It has been really cool to see how the kids are very obviously cognitively different than high school kids and even the elementary school kids that I have helped with, and how Ms. Noltie has included that in her lessons. The kids are showing a lot of new signs that they are entering the Formal Operational Stage (Piaget’s Theory). I have really noticed Noltie pushing them to exercise those concepts, two in particular. One idea that she does really good at enforcing is small pieces of abstract thought. For instance for their narrative writing piece they did a few weeks ago, they were asked to look at a series of pictures, pick one, and write a narrative about what the figurative meaning of that picture was. Another thing, and this being one of the greatest things, she enforces is the kids ability to reason, determine evidence, and make a conclusion. She has done several activities where the kids discuss their opinions over certain topics such as cloning (House of Scorpion) or politics and must give reasoning behind why they chose this opinion and/or reached this conclusion. These kids are really beginning to think critically about things and connect pieces of evidence into a strong conclusion that they can back up.
However, though the kids are beginning to show these skills, I was extremely surprised to find that they were not at all at the high school level most of my peers are at. For a minute there I kind of though to myself, when did I learn all of these writing and comprehension skills? To be honest, I don’t really remember learning much in high school or spending much time on these skills, and so I figure it has to do with my development since middle school, which is a crazy change to me. As a said above, the kids were responsible for writing a five paragraph narrative about a picture. The few days I was there while they were working on it, many of them asked me to read them or give them tips on what they were missing in their writing. When I read I was just surprised at how basic the language was, how vague most of the descriptions were, and how little comprehension they had about grammar and sometimes spelling. Not that these kids weren’t smart, but they just were at a very different developmental stage than I thought, which was kind of a rude awakening for me. There were quite a few things I wanted to point out in their essays or ask them to make parts more descriptive, but I wasn’t sure if that was too much for them or really I just didn’t quite know how to help them.
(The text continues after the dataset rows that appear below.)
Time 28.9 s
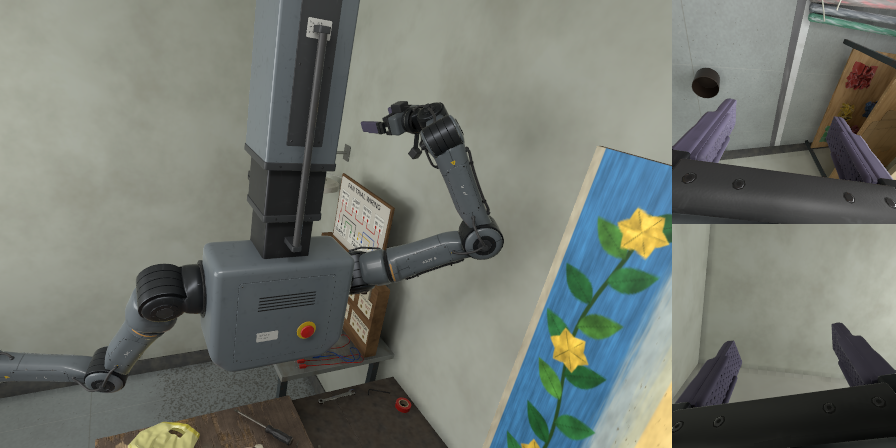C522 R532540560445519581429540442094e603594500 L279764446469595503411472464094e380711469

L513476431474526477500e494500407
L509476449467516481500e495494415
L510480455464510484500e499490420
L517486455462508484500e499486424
That is something I definitely want to learn more about it how their development changes in those few years of high school, because it certainly was bigger than I thought.
Something I found so strange though was how they seemed more cognitively immature in their essays than they do when you talk to them. Though they may say a few things that are a bit less mature than a high schooler, talking to most of them is a lot like talking to someone who goes to Rock Bridge and socially, they act the same sort of way as a high schooler, yet their brains work so different still. They treat each other like high schoolers, they treat Noltie the same as high schoolers treat their teacher, and they have so many of the same habits. I just thought it was really crazy how they learned so different from people at Rock Bridge, but they still acted a lot like us. With that in mind, you can tell that their are many similarities and also differences between them (all of the middle school kids) as well. There are some that still make the stupid jokes about farting and all that stuff I got from the first graders, and there are others who are so respectful and think those jokes are stupid. Even with the essays, there were a couple kids who displayed beautiful language and description, and then there were several who forgot to put capitals and periods in their sentences, so their stories became one page long sentence. They are all developing at highly different rates and I find that so interesting, in learning and in social activity.
Overall, middle school is a really cool age to see what kids are thinking and how different all of those thoughts are. They are all so different and developing cognitively at such different rates. It’s also really interesting to see how Ms. Noltie uses creative freedom and reasoning to help form all of their development stages into one lesson form. That is one thing I hope to be able to do in my classroom, and I really enjoy how much she exercises the kids to be creative, think figuratively, and reason through many of the things they are learning in class. I am finding that it’s so important that this happens in the classroom, because not everyone can get their own lesson plan, and so you need to harness those skills on common ground, which Noltie has done an admirable job of, and so do most teachers in the district.